Why oh why can’t Maricopa County residents have nice things? Oh, because we have to pay for a baseball stadium.
That’s right, this week the Arizona Diamondbacks asked to be released from their 30-year lease of Chase Field with the stadium’s owner Maricopa County, when they’re only 18 years into the agreement. Why? Because the team maintains the wonderful facility needs $187 million in upgrades, and unless the county coughs up the cash, they’ll look elsewhere, leaving taxpayers with a half-billion-dollar white elephant downtown. The county responded correctly: No.

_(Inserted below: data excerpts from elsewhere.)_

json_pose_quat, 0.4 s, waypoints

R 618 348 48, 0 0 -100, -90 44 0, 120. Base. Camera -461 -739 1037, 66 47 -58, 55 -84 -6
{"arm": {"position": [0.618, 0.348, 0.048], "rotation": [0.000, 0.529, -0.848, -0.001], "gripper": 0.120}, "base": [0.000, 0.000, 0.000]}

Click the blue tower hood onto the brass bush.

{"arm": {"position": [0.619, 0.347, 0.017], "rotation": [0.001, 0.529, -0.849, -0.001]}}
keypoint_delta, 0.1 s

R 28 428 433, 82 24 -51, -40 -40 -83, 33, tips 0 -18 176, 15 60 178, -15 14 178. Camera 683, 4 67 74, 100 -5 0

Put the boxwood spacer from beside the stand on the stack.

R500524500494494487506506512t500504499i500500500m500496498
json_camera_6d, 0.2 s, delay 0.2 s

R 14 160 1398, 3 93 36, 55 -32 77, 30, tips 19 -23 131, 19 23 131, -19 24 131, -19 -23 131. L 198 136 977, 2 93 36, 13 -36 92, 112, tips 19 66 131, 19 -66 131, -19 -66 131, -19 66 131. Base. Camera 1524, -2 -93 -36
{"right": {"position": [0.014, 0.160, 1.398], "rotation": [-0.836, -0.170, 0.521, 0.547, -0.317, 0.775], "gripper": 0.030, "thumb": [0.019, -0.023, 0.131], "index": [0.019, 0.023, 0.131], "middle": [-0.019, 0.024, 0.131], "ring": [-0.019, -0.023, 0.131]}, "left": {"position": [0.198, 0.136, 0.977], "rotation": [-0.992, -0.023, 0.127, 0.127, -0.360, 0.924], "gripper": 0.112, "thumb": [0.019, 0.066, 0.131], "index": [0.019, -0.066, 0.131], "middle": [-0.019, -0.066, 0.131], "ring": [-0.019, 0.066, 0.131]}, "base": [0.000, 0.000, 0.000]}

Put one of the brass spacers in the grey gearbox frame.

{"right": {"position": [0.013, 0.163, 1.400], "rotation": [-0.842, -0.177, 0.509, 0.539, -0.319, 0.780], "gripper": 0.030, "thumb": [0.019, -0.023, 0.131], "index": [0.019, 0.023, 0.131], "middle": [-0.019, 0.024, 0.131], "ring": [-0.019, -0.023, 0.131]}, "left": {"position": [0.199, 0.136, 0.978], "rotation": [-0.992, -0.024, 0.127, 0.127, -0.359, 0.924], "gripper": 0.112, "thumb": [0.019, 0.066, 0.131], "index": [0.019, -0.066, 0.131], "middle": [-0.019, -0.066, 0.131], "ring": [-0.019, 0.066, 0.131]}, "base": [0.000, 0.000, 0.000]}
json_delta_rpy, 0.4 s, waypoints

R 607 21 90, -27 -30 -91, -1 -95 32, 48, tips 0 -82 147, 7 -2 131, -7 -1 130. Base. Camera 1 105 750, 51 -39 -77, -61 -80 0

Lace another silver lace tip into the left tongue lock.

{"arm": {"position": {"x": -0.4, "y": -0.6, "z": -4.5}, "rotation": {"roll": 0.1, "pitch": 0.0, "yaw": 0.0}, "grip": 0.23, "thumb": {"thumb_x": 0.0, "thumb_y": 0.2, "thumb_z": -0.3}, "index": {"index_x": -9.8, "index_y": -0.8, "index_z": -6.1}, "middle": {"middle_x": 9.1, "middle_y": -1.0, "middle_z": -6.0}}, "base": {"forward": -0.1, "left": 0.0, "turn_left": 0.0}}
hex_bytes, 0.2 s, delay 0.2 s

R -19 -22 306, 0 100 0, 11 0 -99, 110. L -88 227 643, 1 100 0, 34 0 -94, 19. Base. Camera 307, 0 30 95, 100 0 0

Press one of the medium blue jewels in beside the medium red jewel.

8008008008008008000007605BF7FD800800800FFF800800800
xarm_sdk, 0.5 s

I don’t know the lease details, but if nothing else the team’s very public letter to the county is the definition of “bad optics”—coming during a week of controversy when the county’s election board eroded democracy to save less than $1 million; coming after a decade of officials telling us we can’t afford good schools and universities, health care or children’s services. Heck, the original 1997 stadium vote was hard enough in better times: when county officials agreed to the tax that raised $238 million for the baseball stadium, Supervisor Mary Rose Wilcox was friggin’ shot by a disgruntled nutball. As a result of the team’s ill-timed, strong-arm demands, the once beloved D-backs were lambasted this week by the public and even the usually friendly media.
Although public financing of sports arenas dates to 1923, recently some local governments may be rethinking the game—one that pits them against other cities, held hostage by teams who demand snazzier corporate boxes, more entertainment attractions and fancy locker rooms for multi-millionaires, all of it pushing ticket prices beyond the reach of many fans. More studies see through the “economic development” BS that sports franchises use to lobby city councils, county supervisors, legislators and the public. The D-backs talk about $8.2 billion in economic development, but when you drill down to the bottom of that number, the real “development” is for the team’s billionaire owners.
A fraction of $187 million would’ve meant no long lines for voters last week. And more democracy. Just not as many hot dogs and beers. I go to a dozen or so games a year but could get by with MLB-TV, so how ‘bout we let the D-backs walk and turn the stadium into a big voting booth? Put a school in left field and a health clinic in right. Create a nice little hotel in the innards, and Arpaio’s inmates can live there and manage the place. Let’s play two!